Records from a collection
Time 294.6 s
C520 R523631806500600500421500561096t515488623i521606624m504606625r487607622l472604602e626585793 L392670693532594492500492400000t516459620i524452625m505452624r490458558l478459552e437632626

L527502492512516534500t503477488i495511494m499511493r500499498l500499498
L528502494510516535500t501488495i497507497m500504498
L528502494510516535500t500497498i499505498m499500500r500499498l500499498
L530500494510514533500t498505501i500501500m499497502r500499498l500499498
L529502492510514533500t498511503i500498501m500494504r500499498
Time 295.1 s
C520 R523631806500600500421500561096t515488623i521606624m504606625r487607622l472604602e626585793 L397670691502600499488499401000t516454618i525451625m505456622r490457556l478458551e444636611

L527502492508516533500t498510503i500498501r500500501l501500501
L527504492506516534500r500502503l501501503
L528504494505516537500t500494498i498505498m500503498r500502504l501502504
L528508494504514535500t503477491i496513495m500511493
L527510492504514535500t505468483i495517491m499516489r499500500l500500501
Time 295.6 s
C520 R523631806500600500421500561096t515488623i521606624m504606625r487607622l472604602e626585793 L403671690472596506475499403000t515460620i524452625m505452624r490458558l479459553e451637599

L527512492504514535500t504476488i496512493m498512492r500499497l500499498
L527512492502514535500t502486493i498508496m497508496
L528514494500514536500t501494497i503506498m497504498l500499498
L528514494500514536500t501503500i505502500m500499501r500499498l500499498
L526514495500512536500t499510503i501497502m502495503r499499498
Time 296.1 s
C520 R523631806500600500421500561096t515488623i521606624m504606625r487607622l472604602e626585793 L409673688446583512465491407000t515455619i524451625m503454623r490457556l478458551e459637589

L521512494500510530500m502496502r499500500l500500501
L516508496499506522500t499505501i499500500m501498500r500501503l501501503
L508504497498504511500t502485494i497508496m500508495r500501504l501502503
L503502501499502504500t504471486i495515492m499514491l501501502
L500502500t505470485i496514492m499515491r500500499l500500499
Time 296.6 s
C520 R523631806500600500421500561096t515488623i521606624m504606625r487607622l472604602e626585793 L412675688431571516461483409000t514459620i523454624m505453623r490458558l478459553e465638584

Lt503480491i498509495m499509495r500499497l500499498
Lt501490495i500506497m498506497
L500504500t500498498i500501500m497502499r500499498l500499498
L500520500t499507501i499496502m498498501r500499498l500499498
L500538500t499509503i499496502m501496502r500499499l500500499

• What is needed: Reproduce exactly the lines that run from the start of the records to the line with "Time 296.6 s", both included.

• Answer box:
Time 294.6 s
C520 R523631806500600500421500561096t515488623i521606624m504606625r487607622l472604602e626585793 L392670693532594492500492400000t516459620i524452625m505452624r490458558l478459552e437632626

L527502492512516534500t503477488i495511494m499511493r500499498l500499498
L528502494510516535500t501488495i497507497m500504498
L528502494510516535500t500497498i499505498m499500500r500499498l500499498
L530500494510514533500t498505501i500501500m499497502r500499498l500499498
L529502492510514533500t498511503i500498501m500494504r500499498
Time 295.1 s
C520 R523631806500600500421500561096t515488623i521606624m504606625r487607622l472604602e626585793 L397670691502600499488499401000t516454618i525451625m505456622r490457556l478458551e444636611

L527502492508516533500t498510503i500498501r500500501l501500501
L527504492506516534500r500502503l501501503
L528504494505516537500t500494498i498505498m500503498r500502504l501502504
L528508494504514535500t503477491i496513495m500511493
L527510492504514535500t505468483i495517491m499516489r499500500l500500501
Time 295.6 s
C520 R523631806500600500421500561096t515488623i521606624m504606625r487607622l472604602e626585793 L403671690472596506475499403000t515460620i524452625m505452624r490458558l479459553e451637599

L527512492504514535500t504476488i496512493m498512492r500499497l500499498
L527512492502514535500t502486493i498508496m497508496
L528514494500514536500t501494497i503506498m497504498l500499498
L528514494500514536500t501503500i505502500m500499501r500499498l500499498
L526514495500512536500t499510503i501497502m502495503r499499498
Time 296.1 s
C520 R523631806500600500421500561096t515488623i521606624m504606625r487607622l472604602e626585793 L409673688446583512465491407000t515455619i524451625m503454623r490457556l478458551e459637589

L521512494500510530500m502496502r499500500l500500501
L516508496499506522500t499505501i499500500m501498500r500501503l501501503
L508504497498504511500t502485494i497508496m500508495r500501504l501502503
L503502501499502504500t504471486i495515492m499514491l501501502
L500502500t505470485i496514492m499515491r500500499l500500499
Time 296.6 s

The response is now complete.